In fact, it is not the law or shareholders demanding that Tillerson commit harm to maximize profit. It is not his board of directors forcing his hand. Rex Tillerson himself is morally, if not legally, responsible for his company’s actions. Everyday he makes decisions that impact countless communities, that could perpetuate great harm or could do good. Like the participants in Milgram’s experiments, Tillerson can choose to shock Mr. Wallace to death, or not.
Rex Tillerson is a normal man vulnerable to the same forces that Milgram’s participants experienced. He is not making his decisions alone, but within in a larger culture that compels him to maximize his own wealth and his company’s wealth. He is making decisions in a culture urging him to focus solely on the bottom line, a culture that rewards executives with limitless opulence for doing so.

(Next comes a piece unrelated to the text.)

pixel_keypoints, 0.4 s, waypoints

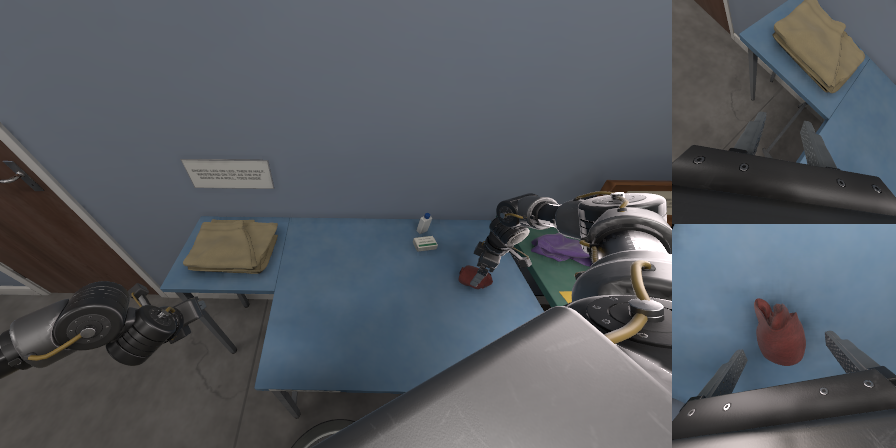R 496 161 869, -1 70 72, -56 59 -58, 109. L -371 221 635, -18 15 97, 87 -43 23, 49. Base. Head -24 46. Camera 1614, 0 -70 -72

Maybe he is simply motivated by money. He took home $40 million in 2012. Or maybe he is driven to preserve an old institution. ExxonMobil is heir to Standard Oil, one of the first multinational corporations in the world. No one can know precisely what motives drive Tillerson to relinquish his moral agency and knowingly perpetuate great harm. Perhaps he does not know himself. But one factor that he and his peers share is this culture they have built compelling them to relinquish their moral agency and harm vulnerable communities.
Multinational corporate executives now maintain tremendous sway over the course of human history. With their impact on the climate and myriad ecological and human rights issues, they can decide whether civilization as we know it will fall into instability or turn toward safer paths. If these executives continue to make decisions without moral agency, we may all suffer severe consequences. What might compel them to exercise their moral agency?

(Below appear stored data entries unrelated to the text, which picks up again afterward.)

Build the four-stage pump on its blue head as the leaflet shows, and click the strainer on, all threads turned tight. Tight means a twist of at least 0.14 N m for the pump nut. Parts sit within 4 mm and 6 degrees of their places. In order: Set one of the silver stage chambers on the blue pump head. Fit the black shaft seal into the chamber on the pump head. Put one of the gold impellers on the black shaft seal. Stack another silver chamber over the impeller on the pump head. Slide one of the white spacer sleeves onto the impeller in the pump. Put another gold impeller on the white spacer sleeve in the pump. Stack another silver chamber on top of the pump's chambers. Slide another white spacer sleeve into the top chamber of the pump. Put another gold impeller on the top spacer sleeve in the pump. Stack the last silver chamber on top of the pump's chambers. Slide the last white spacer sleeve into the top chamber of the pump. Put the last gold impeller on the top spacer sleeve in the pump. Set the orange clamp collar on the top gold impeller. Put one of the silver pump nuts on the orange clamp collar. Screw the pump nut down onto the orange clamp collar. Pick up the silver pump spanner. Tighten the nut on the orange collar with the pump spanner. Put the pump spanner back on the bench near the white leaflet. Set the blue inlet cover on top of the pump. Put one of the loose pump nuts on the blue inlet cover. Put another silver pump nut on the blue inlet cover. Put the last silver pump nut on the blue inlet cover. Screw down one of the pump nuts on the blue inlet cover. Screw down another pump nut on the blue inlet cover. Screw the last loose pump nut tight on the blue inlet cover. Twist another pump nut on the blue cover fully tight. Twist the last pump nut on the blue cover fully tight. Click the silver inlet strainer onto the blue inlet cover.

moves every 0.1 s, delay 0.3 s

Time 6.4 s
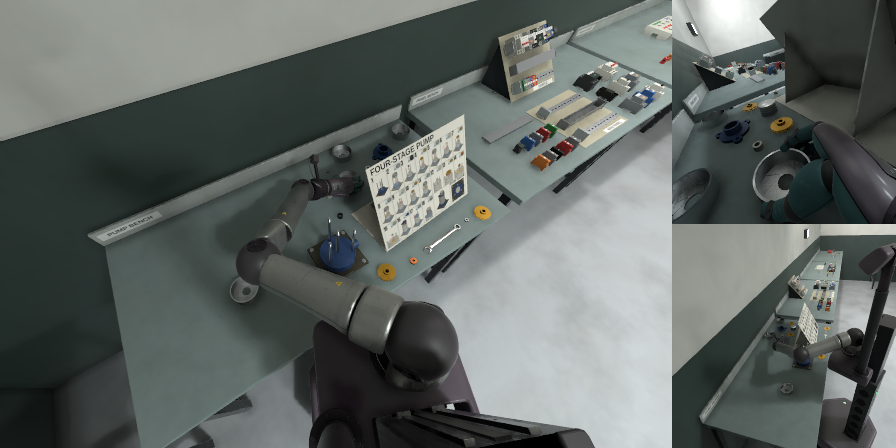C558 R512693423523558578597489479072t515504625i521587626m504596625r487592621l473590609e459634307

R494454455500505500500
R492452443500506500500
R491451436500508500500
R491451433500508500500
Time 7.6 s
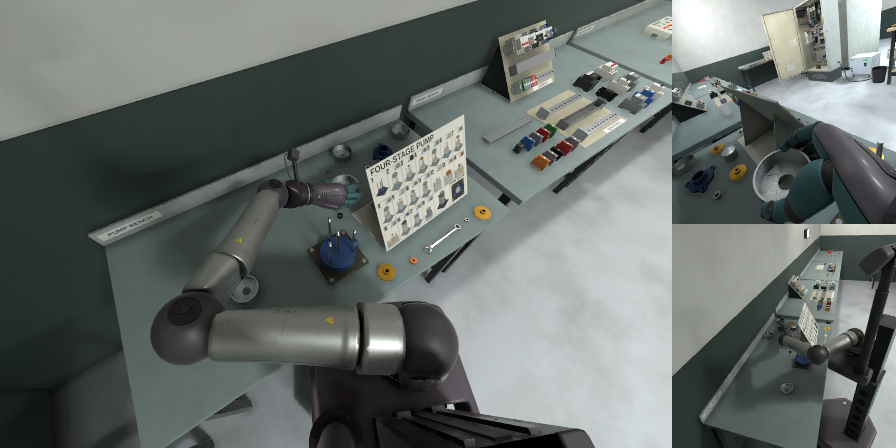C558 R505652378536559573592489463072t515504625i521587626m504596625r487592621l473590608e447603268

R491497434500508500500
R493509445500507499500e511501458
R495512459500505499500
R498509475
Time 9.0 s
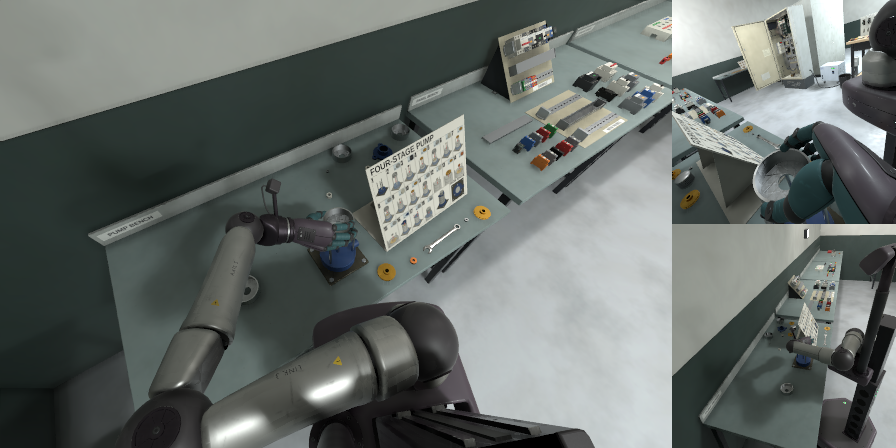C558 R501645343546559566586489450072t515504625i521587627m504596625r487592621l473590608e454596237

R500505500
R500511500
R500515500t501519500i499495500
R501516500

There’s no one answer, but perhaps Milgram has more to say on this. In less famous variations of his experiment, Milgram found that harmful behavior could be avoided in two ways. When Mr. Wallace sat next to the participants, compliance dropped more than half to around thirty percent. Just seeing Mr. Wallace made participants far less likely to continue shocking him. But there was an even more powerful variation. When other volunteers — actually actors — pretending to administer the shocks alongside participants refused to continue shocking Mr. Wallace, compliance by participants dropped dramatically to just ten percent. Social pressure compelled ninety percent of the participants to do the right thing and stop shocking Mr. Wallace, despite commands by the experimenter to continue.

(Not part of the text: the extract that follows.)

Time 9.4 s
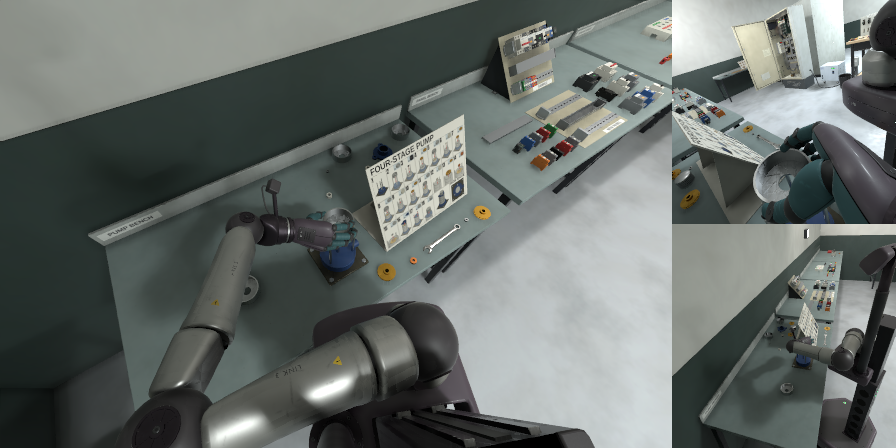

If we want executives to act morally, social pressure may help. While outside pressure is important, influence must also come from within the culture. Executives must begin to build a culture of accountability, compelling each other to exercise moral agency and act in the interest of the common good. Management theorists, shareholders, employees, and board members must all be involved in this process of demanding moral decision-making. This would constitute a revolution in the corporate world and it may only take a handful of leaders to launch it.
Today, too few executives are showing this kind of leadership. But some are. Elon Musk is working to disrupt the energy system and build viable clean energy products. Musk has made patents available to competitors with the stated goal of driving innovation. If more business leaders summon the courage to defy the culture that rewards them for ceding their moral agency, perhaps more will join them. If Rex Tillerson decides to recover the courage he wielded to protect members of his community from the perils of fossil fuels and begin to protect the rest of us, perhaps other business leaders will follow. Maybe more will stand up, reclaim their moral agency, and do what they know is right.